Anne Stoops said:   April 3, 2009 5:36 pm PST
Thank you for your site.

RITA PRIMOUS said:   April 2, 2009 7:21 pm PST
I am the Grandmother of Viktoria Amanda born 01-22-09 at 19 weeks old. this was my first grandchild and my daughters first child. My daughter started bleeding a little and we went to the hospital. Her Dr. suggested a celage. which we did. While putting in the stitch he reptured her water bag causing it to leak. We waited 2 days hoping it would stop leaking. It did'nt. He removed the stitch , in about a hour she gave birth to Viktoria. She was so beautiful. I tried to be strong for my daughter. But it was hard for me to do that. we all hurt so much, and my daughter is still greiving. She can't sleep,work, or eat. she is so depressed. I know how each of you feel losing your child. There is no worst pain than losing a child or grandchild. I know our Angels are in heaven with our Lord God. I don't know if I will ever get a chance to be a grandmother again.I will always have Viktoria in my heart and iI know I will see her again in My Fathers House. I will continue to pray for my daughter,myself, family, and all of you. This web site is awesome. I love it. I am so sorry for your loss. May God Bless you and your wonderful family.
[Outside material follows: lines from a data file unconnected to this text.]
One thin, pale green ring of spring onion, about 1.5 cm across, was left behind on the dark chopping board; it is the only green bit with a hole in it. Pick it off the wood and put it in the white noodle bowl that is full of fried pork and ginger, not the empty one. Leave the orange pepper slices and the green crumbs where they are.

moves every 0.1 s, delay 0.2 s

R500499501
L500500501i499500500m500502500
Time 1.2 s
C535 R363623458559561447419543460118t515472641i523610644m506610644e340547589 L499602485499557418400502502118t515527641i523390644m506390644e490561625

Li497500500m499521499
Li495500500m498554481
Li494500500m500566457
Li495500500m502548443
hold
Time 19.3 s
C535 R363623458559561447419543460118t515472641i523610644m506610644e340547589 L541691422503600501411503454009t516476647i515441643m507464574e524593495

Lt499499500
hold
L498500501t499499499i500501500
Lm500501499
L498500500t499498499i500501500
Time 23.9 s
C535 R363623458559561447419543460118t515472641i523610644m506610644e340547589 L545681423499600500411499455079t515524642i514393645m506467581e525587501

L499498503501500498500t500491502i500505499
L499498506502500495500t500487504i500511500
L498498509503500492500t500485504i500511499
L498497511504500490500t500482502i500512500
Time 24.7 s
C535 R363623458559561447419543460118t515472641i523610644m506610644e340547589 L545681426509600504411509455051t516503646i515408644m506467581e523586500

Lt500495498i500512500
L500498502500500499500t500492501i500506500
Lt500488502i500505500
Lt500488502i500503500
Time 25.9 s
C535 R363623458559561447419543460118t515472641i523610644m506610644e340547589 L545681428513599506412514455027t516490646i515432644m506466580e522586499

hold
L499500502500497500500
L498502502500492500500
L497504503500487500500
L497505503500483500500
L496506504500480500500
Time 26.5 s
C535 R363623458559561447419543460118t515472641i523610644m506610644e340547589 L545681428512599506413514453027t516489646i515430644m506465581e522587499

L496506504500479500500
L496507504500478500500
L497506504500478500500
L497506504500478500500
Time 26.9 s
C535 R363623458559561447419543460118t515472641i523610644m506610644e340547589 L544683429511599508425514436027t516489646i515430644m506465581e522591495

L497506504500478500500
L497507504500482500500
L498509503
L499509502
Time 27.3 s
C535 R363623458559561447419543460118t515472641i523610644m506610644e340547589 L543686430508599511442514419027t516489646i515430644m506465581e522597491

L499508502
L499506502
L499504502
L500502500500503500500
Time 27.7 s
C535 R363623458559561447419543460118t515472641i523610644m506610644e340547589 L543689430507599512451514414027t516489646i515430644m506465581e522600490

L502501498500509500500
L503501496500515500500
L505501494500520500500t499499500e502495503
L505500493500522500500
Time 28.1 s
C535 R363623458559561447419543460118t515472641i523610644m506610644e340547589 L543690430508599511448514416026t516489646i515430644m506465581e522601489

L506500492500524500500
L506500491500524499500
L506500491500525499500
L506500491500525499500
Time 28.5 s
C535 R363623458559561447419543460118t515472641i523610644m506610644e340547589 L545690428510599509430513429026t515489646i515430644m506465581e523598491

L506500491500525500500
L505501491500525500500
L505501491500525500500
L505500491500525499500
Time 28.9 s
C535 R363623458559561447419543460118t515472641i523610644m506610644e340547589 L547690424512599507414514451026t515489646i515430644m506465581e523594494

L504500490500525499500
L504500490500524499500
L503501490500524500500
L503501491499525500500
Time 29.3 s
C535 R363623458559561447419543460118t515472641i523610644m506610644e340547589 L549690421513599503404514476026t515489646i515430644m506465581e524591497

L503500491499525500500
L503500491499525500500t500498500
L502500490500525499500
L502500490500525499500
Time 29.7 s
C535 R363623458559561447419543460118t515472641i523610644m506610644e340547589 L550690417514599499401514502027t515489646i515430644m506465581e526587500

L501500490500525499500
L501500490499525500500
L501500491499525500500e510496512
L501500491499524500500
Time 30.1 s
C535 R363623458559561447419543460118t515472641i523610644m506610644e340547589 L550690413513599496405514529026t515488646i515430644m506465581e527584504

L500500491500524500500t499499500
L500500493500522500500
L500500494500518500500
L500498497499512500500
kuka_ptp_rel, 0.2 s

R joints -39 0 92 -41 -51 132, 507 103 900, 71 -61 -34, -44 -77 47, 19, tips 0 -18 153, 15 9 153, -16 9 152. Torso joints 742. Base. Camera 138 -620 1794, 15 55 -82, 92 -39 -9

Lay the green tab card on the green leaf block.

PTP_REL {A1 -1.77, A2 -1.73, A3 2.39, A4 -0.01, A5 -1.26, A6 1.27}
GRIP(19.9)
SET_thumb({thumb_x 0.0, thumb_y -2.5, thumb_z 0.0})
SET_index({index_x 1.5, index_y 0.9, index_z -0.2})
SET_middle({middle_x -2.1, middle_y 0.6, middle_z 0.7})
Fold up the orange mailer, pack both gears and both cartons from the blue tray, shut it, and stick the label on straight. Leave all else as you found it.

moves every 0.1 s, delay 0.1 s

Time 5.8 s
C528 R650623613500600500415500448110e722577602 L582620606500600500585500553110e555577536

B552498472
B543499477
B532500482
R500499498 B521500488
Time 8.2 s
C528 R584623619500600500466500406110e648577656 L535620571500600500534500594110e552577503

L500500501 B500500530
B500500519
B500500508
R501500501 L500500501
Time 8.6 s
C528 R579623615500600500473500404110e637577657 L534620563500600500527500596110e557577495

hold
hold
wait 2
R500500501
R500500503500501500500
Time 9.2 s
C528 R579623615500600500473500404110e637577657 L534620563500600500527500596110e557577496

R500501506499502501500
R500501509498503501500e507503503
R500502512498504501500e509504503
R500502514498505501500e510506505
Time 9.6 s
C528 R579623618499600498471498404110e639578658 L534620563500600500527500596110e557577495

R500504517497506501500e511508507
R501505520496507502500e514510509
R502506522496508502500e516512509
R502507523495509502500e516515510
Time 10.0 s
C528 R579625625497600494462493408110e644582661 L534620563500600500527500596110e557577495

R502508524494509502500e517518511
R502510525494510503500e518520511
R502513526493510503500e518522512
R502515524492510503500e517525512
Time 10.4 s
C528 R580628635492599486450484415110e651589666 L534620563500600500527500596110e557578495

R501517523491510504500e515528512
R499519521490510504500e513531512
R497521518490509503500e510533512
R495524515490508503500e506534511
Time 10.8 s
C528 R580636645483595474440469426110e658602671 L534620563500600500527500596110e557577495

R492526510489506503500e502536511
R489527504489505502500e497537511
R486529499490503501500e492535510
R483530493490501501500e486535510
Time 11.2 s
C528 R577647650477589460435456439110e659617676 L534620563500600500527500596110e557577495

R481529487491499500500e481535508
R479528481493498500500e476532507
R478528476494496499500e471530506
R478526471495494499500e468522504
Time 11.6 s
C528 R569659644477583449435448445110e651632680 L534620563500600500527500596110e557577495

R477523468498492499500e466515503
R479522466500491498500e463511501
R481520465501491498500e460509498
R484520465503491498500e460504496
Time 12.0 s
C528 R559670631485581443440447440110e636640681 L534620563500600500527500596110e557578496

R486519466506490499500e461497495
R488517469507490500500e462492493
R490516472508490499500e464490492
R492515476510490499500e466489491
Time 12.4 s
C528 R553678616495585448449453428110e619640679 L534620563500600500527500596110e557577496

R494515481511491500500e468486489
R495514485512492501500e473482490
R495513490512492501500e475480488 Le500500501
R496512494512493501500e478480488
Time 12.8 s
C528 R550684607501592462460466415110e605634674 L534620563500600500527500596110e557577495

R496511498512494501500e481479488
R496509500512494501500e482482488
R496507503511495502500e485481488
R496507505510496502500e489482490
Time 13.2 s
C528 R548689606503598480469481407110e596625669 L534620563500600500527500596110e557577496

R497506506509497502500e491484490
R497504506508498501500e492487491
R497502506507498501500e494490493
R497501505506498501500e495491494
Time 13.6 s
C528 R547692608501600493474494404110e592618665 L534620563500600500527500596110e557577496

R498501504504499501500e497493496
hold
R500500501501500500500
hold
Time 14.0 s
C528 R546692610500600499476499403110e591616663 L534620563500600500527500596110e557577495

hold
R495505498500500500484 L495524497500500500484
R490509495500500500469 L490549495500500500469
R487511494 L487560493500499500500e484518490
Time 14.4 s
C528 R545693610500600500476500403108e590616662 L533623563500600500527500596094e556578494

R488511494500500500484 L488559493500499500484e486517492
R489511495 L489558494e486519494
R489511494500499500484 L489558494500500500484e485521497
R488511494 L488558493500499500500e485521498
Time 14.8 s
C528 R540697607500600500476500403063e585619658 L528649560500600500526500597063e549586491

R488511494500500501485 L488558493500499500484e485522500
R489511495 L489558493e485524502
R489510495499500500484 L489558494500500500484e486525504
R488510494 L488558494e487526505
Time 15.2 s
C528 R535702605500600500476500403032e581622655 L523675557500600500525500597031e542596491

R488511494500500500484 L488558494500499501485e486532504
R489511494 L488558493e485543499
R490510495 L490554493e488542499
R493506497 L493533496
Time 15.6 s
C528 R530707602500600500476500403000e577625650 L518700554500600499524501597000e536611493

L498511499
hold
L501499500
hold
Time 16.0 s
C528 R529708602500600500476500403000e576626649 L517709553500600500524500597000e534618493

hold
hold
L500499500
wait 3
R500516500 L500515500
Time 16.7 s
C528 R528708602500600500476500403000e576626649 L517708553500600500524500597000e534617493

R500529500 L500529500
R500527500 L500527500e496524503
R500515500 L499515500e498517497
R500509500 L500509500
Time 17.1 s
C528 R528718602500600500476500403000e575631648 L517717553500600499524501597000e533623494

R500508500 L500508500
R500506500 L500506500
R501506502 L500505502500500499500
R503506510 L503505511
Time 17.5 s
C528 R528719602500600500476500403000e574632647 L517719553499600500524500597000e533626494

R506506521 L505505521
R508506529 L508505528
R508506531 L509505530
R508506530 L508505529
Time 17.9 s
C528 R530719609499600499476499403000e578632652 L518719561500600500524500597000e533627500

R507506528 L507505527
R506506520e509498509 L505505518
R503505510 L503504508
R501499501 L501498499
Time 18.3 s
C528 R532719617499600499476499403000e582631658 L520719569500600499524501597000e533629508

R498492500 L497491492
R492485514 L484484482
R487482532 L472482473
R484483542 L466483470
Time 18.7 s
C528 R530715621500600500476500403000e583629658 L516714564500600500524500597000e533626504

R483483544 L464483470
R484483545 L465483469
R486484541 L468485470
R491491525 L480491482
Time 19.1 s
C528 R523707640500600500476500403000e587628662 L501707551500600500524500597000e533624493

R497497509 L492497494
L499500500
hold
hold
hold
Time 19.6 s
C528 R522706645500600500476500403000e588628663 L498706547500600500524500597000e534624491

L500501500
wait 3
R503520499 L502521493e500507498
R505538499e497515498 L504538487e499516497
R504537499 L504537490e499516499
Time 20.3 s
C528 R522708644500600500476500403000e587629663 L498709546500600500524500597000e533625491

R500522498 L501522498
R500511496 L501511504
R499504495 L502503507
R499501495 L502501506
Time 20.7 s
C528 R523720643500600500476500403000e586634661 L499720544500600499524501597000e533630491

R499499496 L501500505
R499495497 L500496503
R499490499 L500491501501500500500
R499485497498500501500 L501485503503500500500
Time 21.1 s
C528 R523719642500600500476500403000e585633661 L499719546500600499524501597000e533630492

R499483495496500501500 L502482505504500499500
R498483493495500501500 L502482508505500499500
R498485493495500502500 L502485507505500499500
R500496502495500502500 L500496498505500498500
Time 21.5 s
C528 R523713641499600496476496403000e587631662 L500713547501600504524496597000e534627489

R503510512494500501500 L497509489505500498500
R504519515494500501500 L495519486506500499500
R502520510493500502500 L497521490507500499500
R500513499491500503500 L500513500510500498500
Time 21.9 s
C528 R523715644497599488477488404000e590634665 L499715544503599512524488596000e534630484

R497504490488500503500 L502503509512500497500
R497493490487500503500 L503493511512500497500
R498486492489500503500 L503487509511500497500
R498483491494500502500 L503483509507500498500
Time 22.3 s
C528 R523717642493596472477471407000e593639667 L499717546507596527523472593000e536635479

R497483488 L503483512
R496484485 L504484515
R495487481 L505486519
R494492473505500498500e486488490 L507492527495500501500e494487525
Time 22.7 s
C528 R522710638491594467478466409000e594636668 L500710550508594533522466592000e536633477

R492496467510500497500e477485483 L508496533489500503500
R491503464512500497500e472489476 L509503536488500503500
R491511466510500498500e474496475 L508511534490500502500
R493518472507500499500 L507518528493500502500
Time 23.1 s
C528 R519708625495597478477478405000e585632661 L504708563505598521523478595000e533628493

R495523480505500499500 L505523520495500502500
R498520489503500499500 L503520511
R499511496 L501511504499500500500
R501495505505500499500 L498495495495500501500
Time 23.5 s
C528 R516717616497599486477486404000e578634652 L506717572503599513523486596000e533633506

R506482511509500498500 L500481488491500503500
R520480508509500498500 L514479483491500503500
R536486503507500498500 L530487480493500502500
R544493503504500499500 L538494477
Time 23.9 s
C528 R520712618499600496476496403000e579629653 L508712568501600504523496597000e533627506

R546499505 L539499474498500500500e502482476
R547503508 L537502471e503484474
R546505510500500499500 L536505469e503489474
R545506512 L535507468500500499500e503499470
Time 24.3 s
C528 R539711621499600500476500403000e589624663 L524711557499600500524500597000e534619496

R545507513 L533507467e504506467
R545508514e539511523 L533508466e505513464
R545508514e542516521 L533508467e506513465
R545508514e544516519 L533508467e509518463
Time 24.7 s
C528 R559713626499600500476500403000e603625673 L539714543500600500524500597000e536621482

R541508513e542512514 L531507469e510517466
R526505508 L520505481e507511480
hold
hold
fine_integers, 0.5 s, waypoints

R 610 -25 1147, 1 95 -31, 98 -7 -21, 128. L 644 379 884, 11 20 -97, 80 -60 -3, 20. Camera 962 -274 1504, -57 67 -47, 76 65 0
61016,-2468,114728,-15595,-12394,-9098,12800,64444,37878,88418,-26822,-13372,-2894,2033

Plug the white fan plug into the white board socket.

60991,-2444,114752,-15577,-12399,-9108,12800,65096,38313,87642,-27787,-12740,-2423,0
Jessica and Tim Kiczysnki said:   March 17, 2009 1:31 pm PST
I would first like to say that my heart goes out to all of you that have lost your babies. We lost our baby, Lucas Andrew on 1-24-09 at 4:16 p.m. at 21 weeks 3 days. I had a placenta abruption, they believe. It is the hardest thing that I have ever had to go through. We were able to hold our son, get pictures, and foot prints. He looked so beautiful, just wished for a miracle that he would be able to live, to give him a chance, but he was just to young. We had a funeral for him, which helped in terms of giving him a resting place, and some closure. There will always be an openess I believe with losing a child, the loss of dreams, and what could have been, what should have been. It was all taken away to early. I have found this book to be helpful "In the Arms of God" by John MacArthur. It is out of print so it is hard to find in the bookstores unless you order it online. I yearn for becoming pregnant again, to give Lucas a brother/sister....my heart goes out to you all!

Beth-Ann said:   February 25, 2009 5:53 pm PST
We lost our son Austin March 16, 2004. He was born at 23 weeks and lived for almost an hour. I miss him terribly and there are times when the grief is so painful. What a great site in memory of all our baby angels. There is no greater loss then losing a child.